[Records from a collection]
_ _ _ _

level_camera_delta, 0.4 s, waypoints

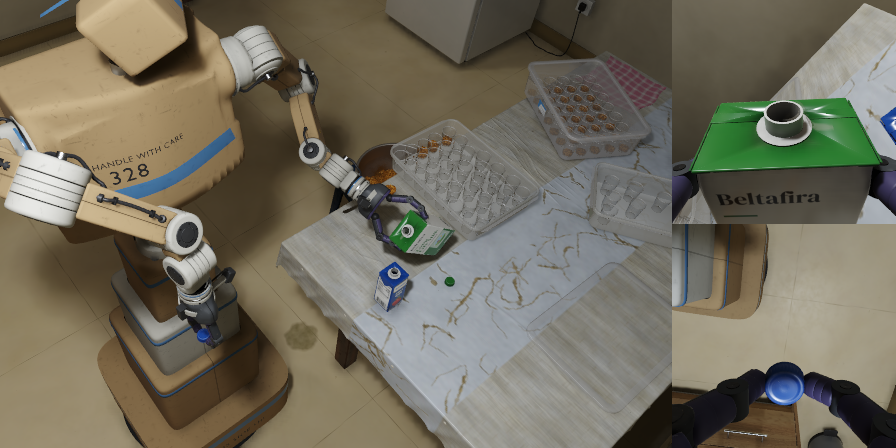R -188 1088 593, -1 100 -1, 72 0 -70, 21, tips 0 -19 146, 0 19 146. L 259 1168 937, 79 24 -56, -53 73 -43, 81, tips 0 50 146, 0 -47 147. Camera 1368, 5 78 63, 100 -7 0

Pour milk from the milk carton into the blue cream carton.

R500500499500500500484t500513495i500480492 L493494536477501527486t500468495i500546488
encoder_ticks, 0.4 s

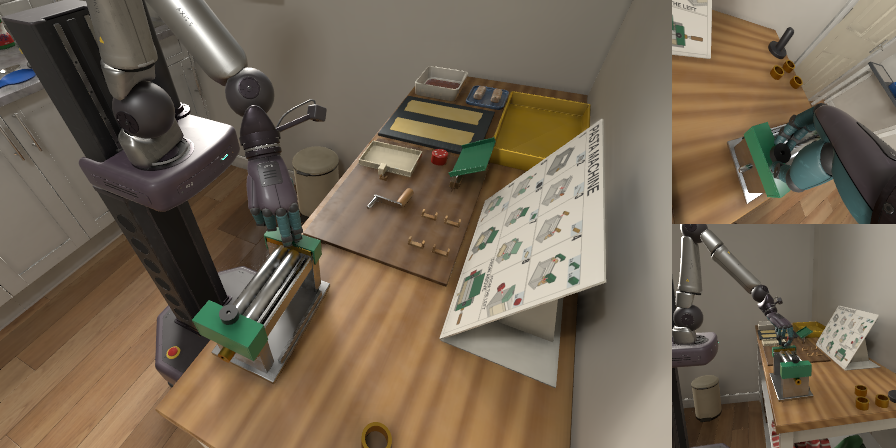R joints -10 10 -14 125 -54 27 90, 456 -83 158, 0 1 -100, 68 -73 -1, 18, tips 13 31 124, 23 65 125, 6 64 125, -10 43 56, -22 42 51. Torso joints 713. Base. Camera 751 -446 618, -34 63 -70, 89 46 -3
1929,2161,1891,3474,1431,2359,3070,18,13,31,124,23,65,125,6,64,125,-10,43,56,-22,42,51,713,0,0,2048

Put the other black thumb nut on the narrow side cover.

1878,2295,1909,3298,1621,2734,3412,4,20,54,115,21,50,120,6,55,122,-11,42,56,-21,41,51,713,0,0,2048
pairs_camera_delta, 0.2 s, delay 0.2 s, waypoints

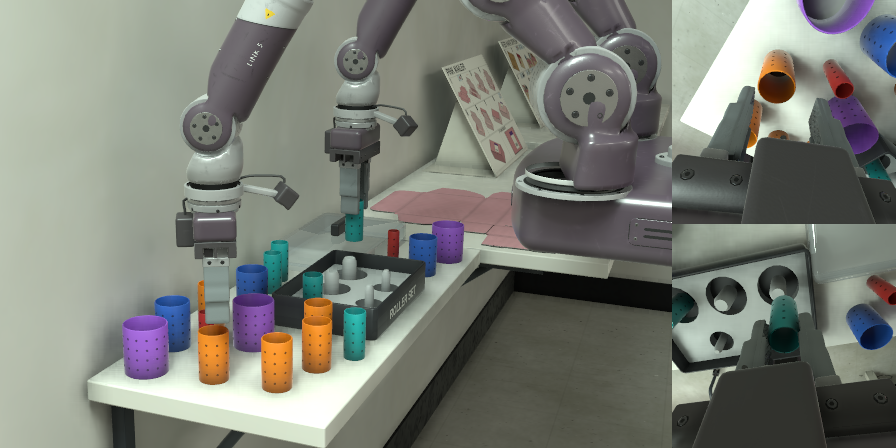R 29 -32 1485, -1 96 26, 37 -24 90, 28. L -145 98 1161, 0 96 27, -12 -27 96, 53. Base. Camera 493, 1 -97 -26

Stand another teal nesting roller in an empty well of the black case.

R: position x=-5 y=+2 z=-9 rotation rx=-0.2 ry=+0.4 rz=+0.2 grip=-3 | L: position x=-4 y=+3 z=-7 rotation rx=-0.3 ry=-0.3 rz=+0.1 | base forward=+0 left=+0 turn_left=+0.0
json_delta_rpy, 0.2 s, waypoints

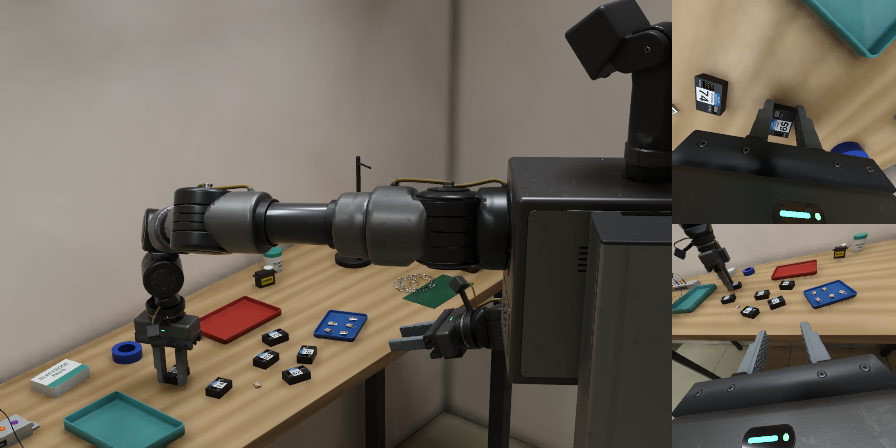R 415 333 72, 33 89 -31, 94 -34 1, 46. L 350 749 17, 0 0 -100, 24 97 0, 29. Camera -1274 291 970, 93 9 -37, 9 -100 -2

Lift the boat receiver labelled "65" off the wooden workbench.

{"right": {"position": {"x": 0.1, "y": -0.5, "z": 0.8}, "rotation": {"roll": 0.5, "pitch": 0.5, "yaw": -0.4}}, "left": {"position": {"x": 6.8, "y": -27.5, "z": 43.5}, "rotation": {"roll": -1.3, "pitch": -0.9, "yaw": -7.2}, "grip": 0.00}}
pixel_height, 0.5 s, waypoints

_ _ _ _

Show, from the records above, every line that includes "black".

Put the other black thumb nut on the narrow side cover.
Stand another teal nesting roller in an empty well of the black case.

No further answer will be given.